In retrospect, U.S. real GDP grew much better in 2002 than feared, proving that an old-fashioned Keynesian macroeconomic stimulus works in many circumstances.  Real estate markets flourished, making consumers forget about the eventual hit that equities took.  Other economies followed suit.  Japan blossomed sooner than promised, and Europe experienced brisk growth with sharply falling unemployment after 2003.  The long war has been just that.  Seven years after Pearl Harbor (December 1948) came more than three years after WW2 had ended, and seven years after the Gulf of Tonkin Resolution (August 1971) was just 17 months from the end of U.S. involvement in the Vietnam War.  The finish line to the war on terrorism is not in sight, and no longer boils down to capturing Bin Laden.  U.S. growth over the whole time since 9/11 was clearly below a typical seven-year period, leading observers to wonder increasingly if the United States is headed for a decade-or-longer malaise like it went through in the 1930’s or that Japan experienced in the 1990’s.

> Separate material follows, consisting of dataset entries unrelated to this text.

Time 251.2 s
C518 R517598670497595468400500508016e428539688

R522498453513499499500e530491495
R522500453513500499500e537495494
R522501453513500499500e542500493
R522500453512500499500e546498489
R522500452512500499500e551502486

Those who forget history are forced to relive it.  I am struck by the similarity of economic conditions, policies, and expectations that prevail in September 2008 to those in September 2001.  While worries about near-term economic conditions proved too pessimistic, with global growth truly sizzling along for several years, the productivity-led boom was not without its dark side.  Many people did not see their standard of living rise in these seven years, and world growth was greased by a financial system that was far less understood and far more vulnerable than generally realized.  Japan back-pedaled on reforms after Koizumi stepped down, and Europe and Canada are again demonstrating an inability to decouple from the U.S. business cycle.  Some things do not change, but sometimes the biggest changes come from unexpected places.  The main development of these seven years is one that was not discussed on September 12, 2001.  I refer to the enormous real transfer of current and future resources to oil producers and Asian emerging nations led by China.

Can any of that be blamed on 9/11?  President Calvin Coolidge famously said the business of America is business.  The point of war is to preserve the freedoms and hopes that enable ordinary people to go about their business.  In that broad sense, victory or defeat is not measured by what happens on the battlefield bu
t rather by what happens on the home field.  If at the end of the day one’s foe in war is vanquished but the troops come home to an economy that is heavily indebted and struggling to compete in world markets, has victory been won?